Educating the next generation: To Grace Through Grace

Educating the next generation: To Grace Through Grace August 12, 2013

I got my mother’s artistic eye, my grandfather’s sharp mind and my grandmother’s storytelling flair.

As I wrote Big Topics at Midnight, the only way I knew to move forward was to look back.  The single-perspective history I’d learned in school was too limited, so I started reading other versions by women and people of color. To my horror, I found many of these new stories in direct conflict with the “official” accounts.

Wondering how my ancestors fit into this bigger picture of history, I did some sleuthing, work that at turns both inspired and devastated me.  I learned that one of my ancestors helped destroy thirty-six Cherokee Villages and later owned thirteen slaves. As often happens with women, most of my grandmothers’ stories had been lost.

Along with some family beliefs and behaviors I admired, I found some I didn’t want to pass on to the next generation. Healing my life involved listening to my ancestors, hearing with the ears of my heart how they moved from despair to joy. I did free writes to connect to their voices and to recover the parts of their stories that had been lost. This process changed my life.

Looking back, I realized that my life would ripple beyond my death.  I decided that I must be a good ancestor now.

To mark my life’s work as an offering for future generations, I wrote the following letter to my granddaughter, seven generations in the future:[1]

 

Dear Grace,

It will be years before you walk on this planet Earth, but the same stardust and DNA swirls through our bodies. You were the last thing on my mind when I began to write Big Topics at Midnight. Then one day you introduced yourself as my granddaughter from seven generations in the future and, as if your life depended on it, encouraged me to keep diving deeper into the big topics of race, class, gender and myself.

It’s hard to know how to speak in ways you will understand a few hundred years from now. Just as when I read Biblical texts written two thousand years ago, when you read my words, things will be different. What I can say for certain is that I wrote from the truest place I knew and hope that my words will translate across time and space.

This journey has been full of Graces and grace. One Grace was a slave of our ancestors, Jacob and Margaret Tipps, seven generations before me. I don’t know the details of her life, but I discovered that living on a small plantation in the eighteen hundreds, she likely experienced brutality.
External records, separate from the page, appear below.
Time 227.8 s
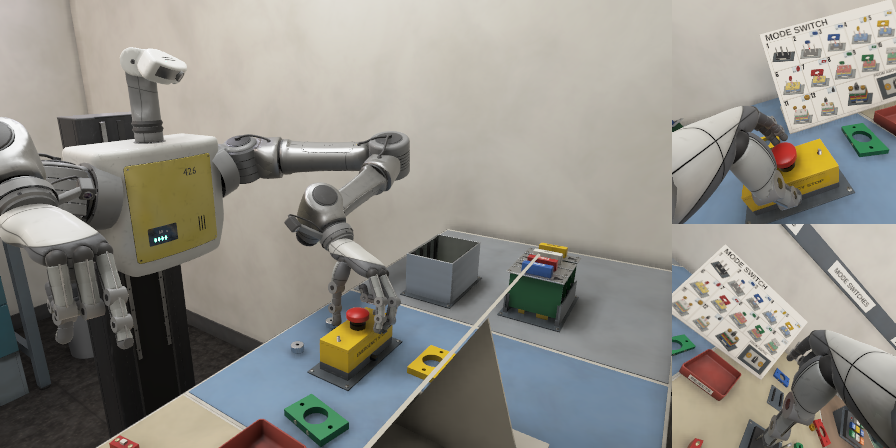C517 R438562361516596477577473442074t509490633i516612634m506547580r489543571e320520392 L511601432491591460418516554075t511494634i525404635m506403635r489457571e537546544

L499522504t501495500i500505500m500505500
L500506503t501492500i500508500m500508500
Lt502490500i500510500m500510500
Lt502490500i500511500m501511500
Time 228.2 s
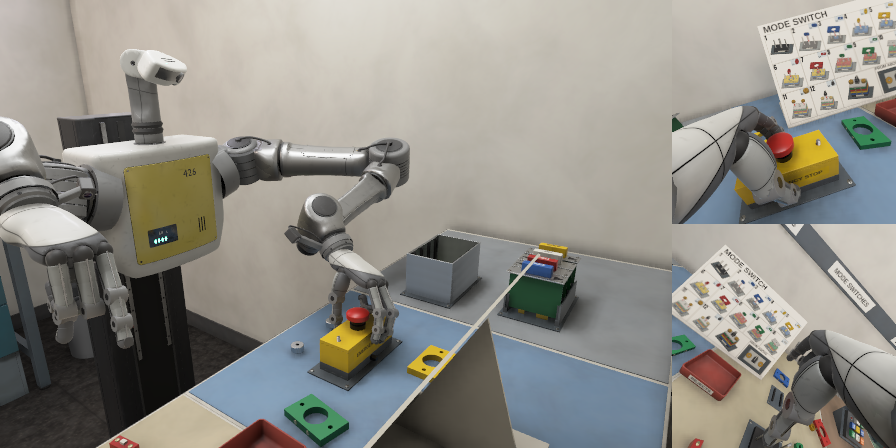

Yet this Grace reached out to me and showed me that life is much bigger than I’d ever imagined. She refused to let me drift off to sleep again. You, young Grace, were right by her side.
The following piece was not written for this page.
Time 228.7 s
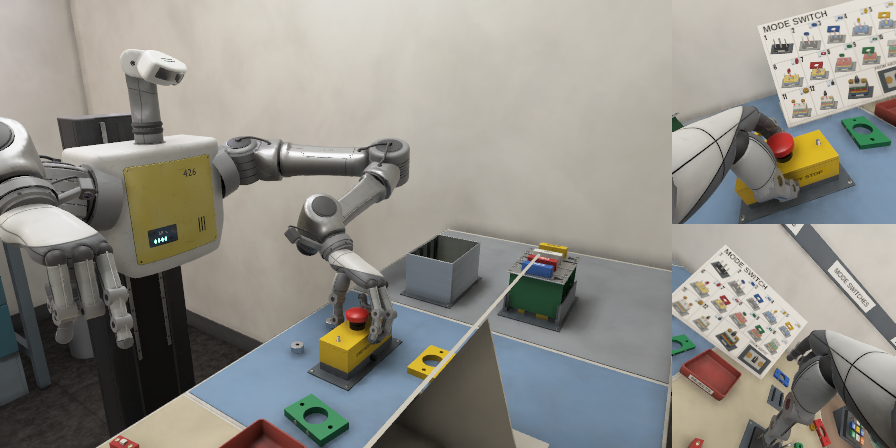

My generation carries the responsibility to live our lives in such a way that yours is left with possibilities rather than the remains of today’s physical and spiritual toxins. I don’t want you to be born onto a planet split apart between those who have access to money and power and those who don’t. I don’t want you to struggle against a patriarchal undertow to find your own voice. I don’t want you to have to live among people who believe that the color of one’s skin is an indicator of value. Instead, I long for you to be the person you were created to be, living in communities with others embodying their own fullness. This book, and opening conversations about race, class and gender is my gift to further that end.
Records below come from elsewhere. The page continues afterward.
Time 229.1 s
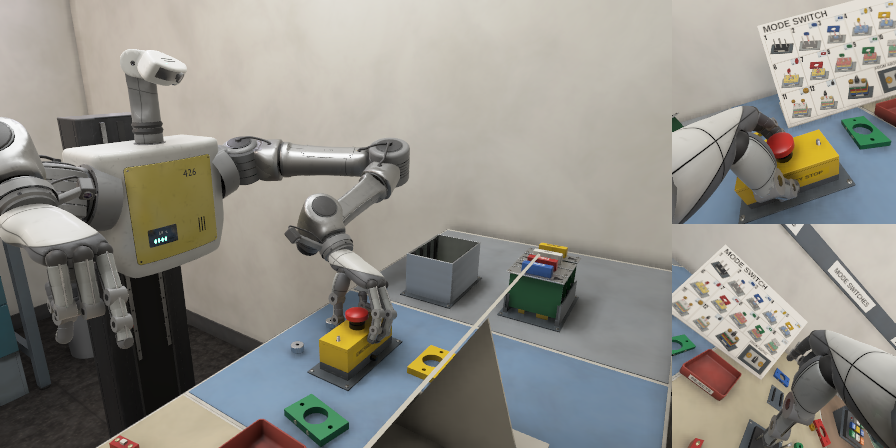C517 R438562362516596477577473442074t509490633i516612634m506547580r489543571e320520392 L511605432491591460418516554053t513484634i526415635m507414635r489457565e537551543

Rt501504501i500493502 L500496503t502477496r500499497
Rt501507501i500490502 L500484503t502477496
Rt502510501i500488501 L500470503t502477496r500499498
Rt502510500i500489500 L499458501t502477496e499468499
Walking on this Earth between Grace and Grace, I am Nancy Ann Mathys Thurston. In Hebrew, both Nancy and Ann mean grace. In a world filled with grace and Grace, anything is possible. I pray that my story will be intertwined with the stories of many, forming a web strong enough to beautifully support generations yet unborn.

May it be so.

Blessings, Nancy

 

Through the lenses of race, class and gender, Nancy M. Thurston excavates history—personal, familial, global—for the sake of cross-generational healing and transformation.  

 



[1] Nancy M. Thurston, Big Topics at Midnight: A Texas Girl Wakes Up to Race, Class, Gender and Herself (Portland, Oregon:Rosegate Press, 2011), 354-355.